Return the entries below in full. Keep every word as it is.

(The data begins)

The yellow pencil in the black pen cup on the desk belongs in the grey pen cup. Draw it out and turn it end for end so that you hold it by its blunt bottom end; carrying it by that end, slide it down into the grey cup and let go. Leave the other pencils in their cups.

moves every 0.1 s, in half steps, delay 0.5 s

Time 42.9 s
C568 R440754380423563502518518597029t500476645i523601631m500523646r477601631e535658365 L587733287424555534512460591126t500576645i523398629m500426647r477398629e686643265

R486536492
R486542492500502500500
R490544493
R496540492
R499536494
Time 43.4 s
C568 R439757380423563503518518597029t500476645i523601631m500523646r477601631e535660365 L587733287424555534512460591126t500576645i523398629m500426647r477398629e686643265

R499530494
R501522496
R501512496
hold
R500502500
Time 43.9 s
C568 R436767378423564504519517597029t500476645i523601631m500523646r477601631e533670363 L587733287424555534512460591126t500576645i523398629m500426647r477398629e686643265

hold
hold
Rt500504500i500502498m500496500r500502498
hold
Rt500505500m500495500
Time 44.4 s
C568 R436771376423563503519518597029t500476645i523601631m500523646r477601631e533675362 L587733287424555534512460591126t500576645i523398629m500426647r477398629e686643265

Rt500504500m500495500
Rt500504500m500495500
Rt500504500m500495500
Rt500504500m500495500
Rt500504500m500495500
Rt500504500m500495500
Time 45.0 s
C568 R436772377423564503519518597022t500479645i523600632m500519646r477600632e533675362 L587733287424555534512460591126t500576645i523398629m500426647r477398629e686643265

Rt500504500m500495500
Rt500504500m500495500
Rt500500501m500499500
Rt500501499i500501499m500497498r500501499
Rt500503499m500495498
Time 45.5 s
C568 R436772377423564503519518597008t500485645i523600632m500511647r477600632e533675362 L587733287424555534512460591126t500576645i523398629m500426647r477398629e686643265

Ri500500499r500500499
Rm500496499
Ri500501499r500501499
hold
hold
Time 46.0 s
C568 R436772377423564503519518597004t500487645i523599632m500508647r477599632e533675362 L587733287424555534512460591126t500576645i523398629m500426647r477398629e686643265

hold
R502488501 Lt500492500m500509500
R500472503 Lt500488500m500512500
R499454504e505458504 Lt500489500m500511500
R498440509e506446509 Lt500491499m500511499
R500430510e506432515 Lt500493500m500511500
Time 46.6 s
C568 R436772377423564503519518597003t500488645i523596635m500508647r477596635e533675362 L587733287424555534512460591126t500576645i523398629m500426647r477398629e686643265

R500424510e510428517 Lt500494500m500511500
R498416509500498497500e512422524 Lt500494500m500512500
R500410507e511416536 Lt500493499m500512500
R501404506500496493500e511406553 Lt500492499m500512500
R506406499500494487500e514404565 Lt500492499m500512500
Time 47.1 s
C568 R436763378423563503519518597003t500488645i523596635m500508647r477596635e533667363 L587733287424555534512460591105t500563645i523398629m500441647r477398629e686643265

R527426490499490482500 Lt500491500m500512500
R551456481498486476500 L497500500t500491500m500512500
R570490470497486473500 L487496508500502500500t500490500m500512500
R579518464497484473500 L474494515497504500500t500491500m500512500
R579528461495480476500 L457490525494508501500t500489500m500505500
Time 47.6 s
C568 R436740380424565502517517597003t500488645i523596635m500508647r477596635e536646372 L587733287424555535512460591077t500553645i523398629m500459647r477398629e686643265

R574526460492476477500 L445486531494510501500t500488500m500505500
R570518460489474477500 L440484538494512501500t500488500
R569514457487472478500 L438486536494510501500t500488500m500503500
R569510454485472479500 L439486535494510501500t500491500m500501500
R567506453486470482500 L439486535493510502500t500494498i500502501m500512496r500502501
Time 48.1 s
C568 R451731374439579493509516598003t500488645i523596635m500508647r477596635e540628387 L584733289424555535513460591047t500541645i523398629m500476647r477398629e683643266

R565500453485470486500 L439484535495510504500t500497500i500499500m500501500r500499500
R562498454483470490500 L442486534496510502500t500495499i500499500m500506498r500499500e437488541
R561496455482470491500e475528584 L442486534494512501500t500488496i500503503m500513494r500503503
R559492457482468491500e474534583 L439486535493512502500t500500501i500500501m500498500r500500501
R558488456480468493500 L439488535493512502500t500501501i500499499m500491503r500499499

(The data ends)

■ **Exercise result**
The yellow pencil in the black pen cup on the desk belongs in the grey pen cup. Draw it out and turn it end for end so that you hold it by its blunt bottom end; carrying it by that end, slide it down into the grey cup and let go. Leave the other pencils in their cups.

moves every 0.1 s, in half steps, delay 0.5 s

Time 42.9 s
C568 R440754380423563502518518597029t500476645i523601631m500523646r477601631e535658365 L587733287424555534512460591126t500576645i523398629m500426647r477398629e686643265

R486536492
R486542492500502500500
R490544493
R496540492
R499536494
Time 43.4 s
C568 R439757380423563503518518597029t500476645i523601631m500523646r477601631e535660365 L587733287424555534512460591126t500576645i523398629m500426647r477398629e686643265

R499530494
R501522496
R501512496
hold
R500502500
Time 43.9 s
C568 R436767378423564504519517597029t500476645i523601631m500523646r477601631e533670363 L587733287424555534512460591126t500576645i523398629m500426647r477398629e686643265

hold
hold
Rt500504500i500502498m500496500r500502498
hold
Rt500505500m500495500
Time 44.4 s
C568 R436771376423563503519518597029t500476645i523601631m500523646r477601631e533675362 L587733287424555534512460591126t500576645i523398629m500426647r477398629e686643265

Rt500504500m500495500
Rt500504500m500495500
Rt500504500m500495500
Rt500504500m500495500
Rt500504500m500495500
Rt500504500m500495500
Time 45.0 s
C568 R436772377423564503519518597022t500479645i523600632m500519646r477600632e533675362 L587733287424555534512460591126t500576645i523398629m500426647r477398629e686643265

Rt500504500m500495500
Rt500504500m500495500
Rt500500501m500499500
Rt500501499i500501499m500497498r500501499
Rt500503499m500495498
Time 45.5 s
C568 R436772377423564503519518597008t500485645i523600632m500511647r477600632e533675362 L587733287424555534512460591126t500576645i523398629m500426647r477398629e686643265

Ri500500499r500500499
Rm500496499
Ri500501499r500501499
hold
hold
Time 46.0 s
C568 R436772377423564503519518597004t500487645i523599632m500508647r477599632e533675362 L587733287424555534512460591126t500576645i523398629m500426647r477398629e686643265

hold
R502488501 Lt500492500m500509500
R500472503 Lt500488500m500512500
R499454504e505458504 Lt500489500m500511500
R498440509e506446509 Lt500491499m500511499
R500430510e506432515 Lt500493500m500511500
Time 46.6 s
C568 R436772377423564503519518597003t500488645i523596635m500508647r477596635e533675362 L587733287424555534512460591126t500576645i523398629m500426647r477398629e686643265

R500424510e510428517 Lt500494500m500511500
R498416509500498497500e512422524 Lt500494500m500512500
R500410507e511416536 Lt500493499m500512500
R501404506500496493500e511406553 Lt500492499m500512500
R506406499500494487500e514404565 Lt500492499m500512500
Time 47.1 s
C568 R436763378423563503519518597003t500488645i523596635m500508647r477596635e533667363 L587733287424555534512460591105t500563645i523398629m500441647r477398629e686643265

R527426490499490482500 Lt500491500m500512500
R551456481498486476500 L497500500t500491500m500512500
R570490470497486473500 L487496508500502500500t500490500m500512500
R579518464497484473500 L474494515497504500500t500491500m500512500
R579528461495480476500 L457490525494508501500t500489500m500505500
Time 47.6 s
C568 R436740380424565502517517597003t500488645i523596635m500508647r477596635e536646372 L587733287424555535512460591077t500553645i523398629m500459647r477398629e686643265

R574526460492476477500 L445486531494510501500t500488500m500505500
R570518460489474477500 L440484538494512501500t500488500
R569514457487472478500 L438486536494510501500t500488500m500503500
R569510454485472479500 L439486535494510501500t500491500m500501500
R567506453486470482500 L439486535493510502500t500494498i500502501m500512496r500502501
Time 48.1 s
C568 R451731374439579493509516598003t500488645i523596635m500508647r477596635e540628387 L584733289424555535513460591047t500541645i523398629m500476647r477398629e683643266

R565500453485470486500 L439484535495510504500t500497500i500499500m500501500r500499500
R562498454483470490500 L442486534496510502500t500495499i500499500m500506498r500499500e437488541
R561496455482470491500e475528584 L442486534494512501500t500488496i500503503m500513494r500503503
R559492457482468491500e474534583 L439486535493512502500t500500501i500500501m500498500r500500501
R558488456480468493500 L439488535493512502500t500501501i500499499m500491503r500499499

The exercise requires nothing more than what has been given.